Time Series Analysis With Applications in R
Abstract
The theory and practice of time series analysis have developed rapidly since the appearance in 1970 of the seminal work of George E. P. Box and Gwilym M. Jenkins, Time Series Analysis: Forecasting and Control, now available in its third edition (1994) with co-author Gregory C. Reinsel. Many books on time series have appeared since then, but some of them give too little practical application, while others give too little theoretical background. This book attempts to present both application and theory at a level accessible to a wide variety of students and practitioners. Our approach is to mix application and theory throughout the book as they are naturally needed. The book was developed for a one-semester course usually attended by students in statistics, economics, business, engineering, and quantitative social sciences. Basic applied statistics through multiple linear regression is assumed. Calculus is assumed only to the extent of minimizing sums of squares, but a calculus-based introduction to statistics is necessary for a thorough understanding of some of the theory. However, required facts concerning expectation, variance, covariance, and correlation are reviewed in appendices.

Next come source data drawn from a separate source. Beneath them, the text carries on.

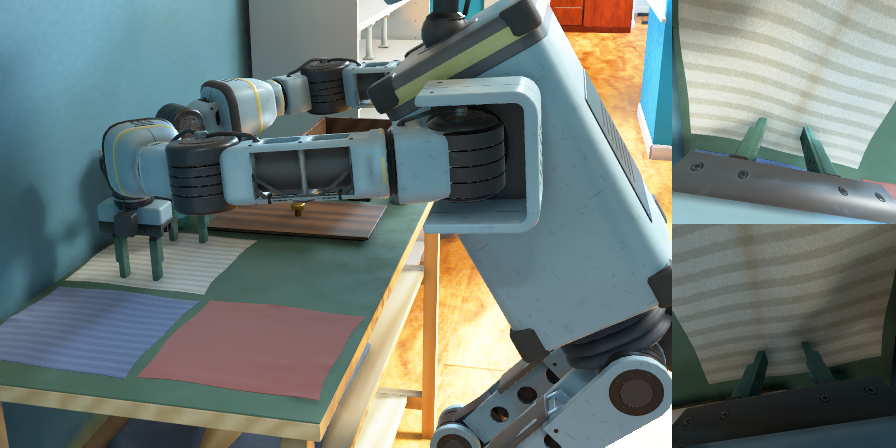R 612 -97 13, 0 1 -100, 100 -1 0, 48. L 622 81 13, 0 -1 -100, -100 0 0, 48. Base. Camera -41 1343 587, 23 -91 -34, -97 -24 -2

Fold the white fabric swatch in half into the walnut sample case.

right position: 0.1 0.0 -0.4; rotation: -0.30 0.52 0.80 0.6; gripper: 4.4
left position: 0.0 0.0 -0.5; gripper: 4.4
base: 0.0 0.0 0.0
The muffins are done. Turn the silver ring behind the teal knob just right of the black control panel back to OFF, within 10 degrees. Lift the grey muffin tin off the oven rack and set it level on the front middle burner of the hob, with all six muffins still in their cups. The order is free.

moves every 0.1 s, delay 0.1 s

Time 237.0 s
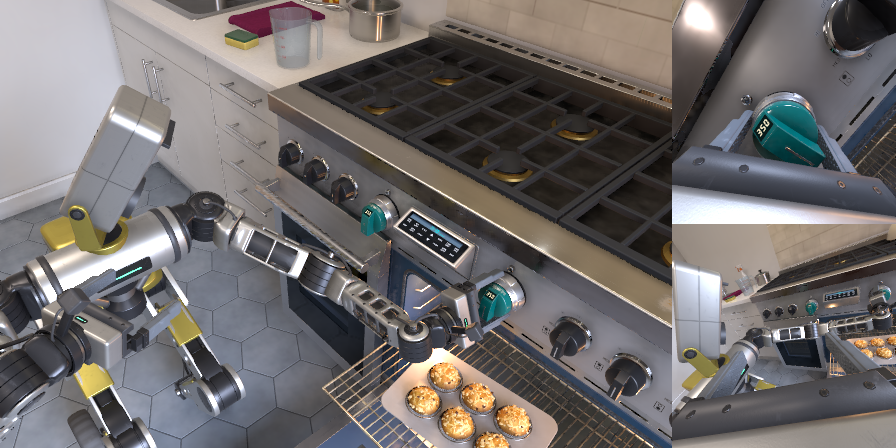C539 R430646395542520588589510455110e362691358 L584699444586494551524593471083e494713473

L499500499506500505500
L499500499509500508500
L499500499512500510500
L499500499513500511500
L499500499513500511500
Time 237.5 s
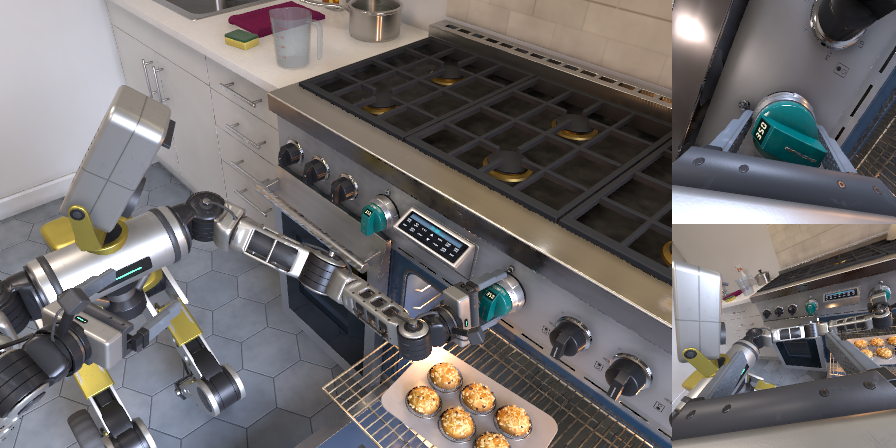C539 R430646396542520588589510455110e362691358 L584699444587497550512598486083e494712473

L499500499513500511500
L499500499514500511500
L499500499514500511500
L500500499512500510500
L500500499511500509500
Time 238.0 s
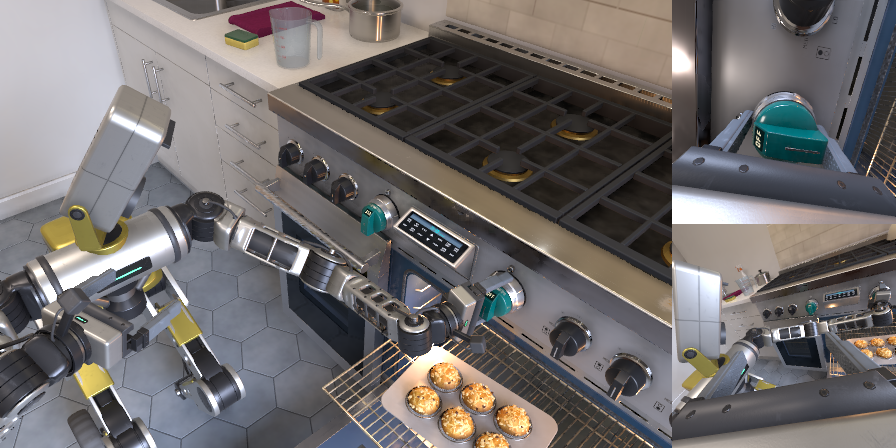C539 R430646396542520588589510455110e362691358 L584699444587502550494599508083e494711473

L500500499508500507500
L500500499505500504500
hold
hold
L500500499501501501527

Also, conditional expectation properties and minimum mean square error prediction are developed in appendices. Actual time series data drawn from various disciplines are used throughout the book to illustrate the methodology. The book contains additional topics of a more advanced nature that can be selected for inclusion in a course if the instructor so chooses. All of the plots and numerical output displayed in the book have been produced with the R software, which is available from the R Project for Statistical Computing at www.r-project.org. Some of the numerical output has been edited for additional clarity or for simplicity. R is available as free software under the terms of the Free Software Foundation's GNU General Public License in source code form. It runs on a wide variety of UNIX platforms and similar systems, Windows, and MacOS.